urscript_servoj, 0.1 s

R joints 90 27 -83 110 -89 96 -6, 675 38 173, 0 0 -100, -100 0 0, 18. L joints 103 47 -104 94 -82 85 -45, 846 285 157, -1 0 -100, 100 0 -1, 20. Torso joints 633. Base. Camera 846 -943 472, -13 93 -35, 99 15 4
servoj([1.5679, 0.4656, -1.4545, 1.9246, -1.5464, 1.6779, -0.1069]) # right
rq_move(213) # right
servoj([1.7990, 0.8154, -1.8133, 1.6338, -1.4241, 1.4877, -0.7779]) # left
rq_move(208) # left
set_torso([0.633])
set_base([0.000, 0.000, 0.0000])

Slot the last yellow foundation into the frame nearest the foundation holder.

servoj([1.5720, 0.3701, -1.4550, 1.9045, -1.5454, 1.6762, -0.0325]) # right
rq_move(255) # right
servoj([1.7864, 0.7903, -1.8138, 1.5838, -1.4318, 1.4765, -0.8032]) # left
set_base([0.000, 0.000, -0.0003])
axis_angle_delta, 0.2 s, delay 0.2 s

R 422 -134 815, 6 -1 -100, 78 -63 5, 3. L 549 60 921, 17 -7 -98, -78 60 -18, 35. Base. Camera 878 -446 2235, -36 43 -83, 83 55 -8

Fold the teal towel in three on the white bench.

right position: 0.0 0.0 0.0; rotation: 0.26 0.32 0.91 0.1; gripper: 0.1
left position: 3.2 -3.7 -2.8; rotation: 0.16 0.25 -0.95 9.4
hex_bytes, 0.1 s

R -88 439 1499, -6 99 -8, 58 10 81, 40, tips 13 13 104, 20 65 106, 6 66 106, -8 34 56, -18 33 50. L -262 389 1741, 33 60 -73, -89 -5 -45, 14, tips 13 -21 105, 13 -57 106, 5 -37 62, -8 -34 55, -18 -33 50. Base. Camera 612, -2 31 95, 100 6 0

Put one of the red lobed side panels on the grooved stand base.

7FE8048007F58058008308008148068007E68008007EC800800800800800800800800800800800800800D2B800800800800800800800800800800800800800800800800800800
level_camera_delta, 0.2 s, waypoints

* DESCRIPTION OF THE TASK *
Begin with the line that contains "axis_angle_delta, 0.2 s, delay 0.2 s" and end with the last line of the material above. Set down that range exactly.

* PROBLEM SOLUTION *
axis_angle_delta, 0.2 s, delay 0.2 s

R 422 -134 815, 6 -1 -100, 78 -63 5, 3. L 549 60 921, 17 -7 -98, -78 60 -18, 35. Base. Camera 878 -446 2235, -36 43 -83, 83 55 -8

Fold the teal towel in three on the white bench.

right position: 0.0 0.0 0.0; rotation: 0.26 0.32 0.91 0.1; gripper: 0.1
left position: 3.2 -3.7 -2.8; rotation: 0.16 0.25 -0.95 9.4
hex_bytes, 0.1 s

R -88 439 1499, -6 99 -8, 58 10 81, 40, tips 13 13 104, 20 65 106, 6 66 106, -8 34 56, -18 33 50. L -262 389 1741, 33 60 -73, -89 -5 -45, 14, tips 13 -21 105, 13 -57 106, 5 -37 62, -8 -34 55, -18 -33 50. Base. Camera 612, -2 31 95, 100 6 0

Put one of the red lobed side panels on the grooved stand base.

7FE8048007F58058008308008148068007E68008007EC800800800800800800800800800800800800800D2B800800800800800800800800800800800800800800800800800800
level_camera_delta, 0.2 s, waypoints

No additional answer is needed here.